Eventually I moved out of my parent’s house, meaning the outside world had to now deal
with my unnecessarily aggressive stance against the artists. I moved in with some close friends
from Portland State, and I connected with them really well. One of my roommates was Sky, the
physical embodiment of raw power and fury against the patriarchy, who also had some similar
tastes in music as me. She oftentime leaned towards music that’s louder or more rebellious than
me, but it is all still music to my ears. Of course, the one exception to this was that she saw Led
Zeppelin as one of the most important musical groups of all time.
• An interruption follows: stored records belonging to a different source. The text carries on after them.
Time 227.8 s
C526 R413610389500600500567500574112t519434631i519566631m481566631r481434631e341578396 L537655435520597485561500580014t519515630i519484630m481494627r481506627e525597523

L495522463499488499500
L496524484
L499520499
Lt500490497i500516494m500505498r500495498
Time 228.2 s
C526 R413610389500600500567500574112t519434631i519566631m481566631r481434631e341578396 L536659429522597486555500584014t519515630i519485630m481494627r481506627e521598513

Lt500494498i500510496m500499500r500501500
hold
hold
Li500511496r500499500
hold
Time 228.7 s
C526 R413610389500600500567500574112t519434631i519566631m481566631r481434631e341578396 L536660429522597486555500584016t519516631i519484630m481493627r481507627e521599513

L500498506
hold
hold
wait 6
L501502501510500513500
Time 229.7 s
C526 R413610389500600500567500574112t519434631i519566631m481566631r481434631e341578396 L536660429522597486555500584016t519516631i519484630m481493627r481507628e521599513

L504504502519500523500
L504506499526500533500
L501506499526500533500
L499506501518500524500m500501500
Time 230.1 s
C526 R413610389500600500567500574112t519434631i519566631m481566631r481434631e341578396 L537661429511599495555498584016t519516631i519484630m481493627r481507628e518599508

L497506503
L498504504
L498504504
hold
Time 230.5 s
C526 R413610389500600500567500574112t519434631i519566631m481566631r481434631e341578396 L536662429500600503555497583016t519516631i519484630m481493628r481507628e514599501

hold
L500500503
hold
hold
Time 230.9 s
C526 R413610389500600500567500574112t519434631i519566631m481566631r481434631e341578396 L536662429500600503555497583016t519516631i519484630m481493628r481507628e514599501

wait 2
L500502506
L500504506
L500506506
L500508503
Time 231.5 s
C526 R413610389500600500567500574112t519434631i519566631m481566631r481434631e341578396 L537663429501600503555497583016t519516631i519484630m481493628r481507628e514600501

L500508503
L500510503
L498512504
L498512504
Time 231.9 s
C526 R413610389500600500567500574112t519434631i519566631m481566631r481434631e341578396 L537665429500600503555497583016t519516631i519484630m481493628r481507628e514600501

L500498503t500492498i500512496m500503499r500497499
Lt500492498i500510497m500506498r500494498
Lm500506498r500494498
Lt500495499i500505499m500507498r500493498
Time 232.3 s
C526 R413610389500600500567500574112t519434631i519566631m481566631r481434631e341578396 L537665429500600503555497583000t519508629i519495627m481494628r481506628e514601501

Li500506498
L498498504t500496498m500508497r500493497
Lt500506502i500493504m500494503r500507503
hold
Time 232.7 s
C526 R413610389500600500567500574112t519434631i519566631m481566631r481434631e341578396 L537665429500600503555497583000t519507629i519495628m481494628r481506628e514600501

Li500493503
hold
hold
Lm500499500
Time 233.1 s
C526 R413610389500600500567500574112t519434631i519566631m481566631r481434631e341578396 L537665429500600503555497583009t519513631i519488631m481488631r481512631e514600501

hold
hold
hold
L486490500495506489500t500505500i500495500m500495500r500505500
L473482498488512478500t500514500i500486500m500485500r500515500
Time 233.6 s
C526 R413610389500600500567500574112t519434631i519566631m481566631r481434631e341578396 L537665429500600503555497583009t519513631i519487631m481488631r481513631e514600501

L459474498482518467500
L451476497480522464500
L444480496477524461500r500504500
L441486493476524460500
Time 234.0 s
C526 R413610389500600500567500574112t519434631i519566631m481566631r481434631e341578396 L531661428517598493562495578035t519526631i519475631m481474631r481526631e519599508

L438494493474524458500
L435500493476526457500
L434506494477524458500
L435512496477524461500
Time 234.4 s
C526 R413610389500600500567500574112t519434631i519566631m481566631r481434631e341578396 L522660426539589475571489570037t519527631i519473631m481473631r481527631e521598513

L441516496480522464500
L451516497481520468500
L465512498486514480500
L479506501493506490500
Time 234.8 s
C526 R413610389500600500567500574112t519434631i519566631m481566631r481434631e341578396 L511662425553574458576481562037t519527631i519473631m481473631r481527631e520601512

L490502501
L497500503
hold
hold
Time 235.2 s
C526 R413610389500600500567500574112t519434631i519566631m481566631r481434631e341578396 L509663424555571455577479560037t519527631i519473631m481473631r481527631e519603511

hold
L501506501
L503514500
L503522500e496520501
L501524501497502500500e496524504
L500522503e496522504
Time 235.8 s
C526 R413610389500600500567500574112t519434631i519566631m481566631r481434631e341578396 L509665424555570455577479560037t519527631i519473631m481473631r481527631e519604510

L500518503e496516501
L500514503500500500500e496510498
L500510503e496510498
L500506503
Obviously we did not see eye
to eye, but I kept my views to myself. She did not. Unfortunately the truth came out when we
had company over, leaving me at the mercy of Sky.
“Hey Hayden, what’s your most unpopular opinion?” she asked me inquisitively drinking
her cider..
“Well, I have some strong opinions about Led Zeppelin,” I meekly replied, knowing the
wrath of the apartment matriarch would be soon coming at me with an unstoppable fury.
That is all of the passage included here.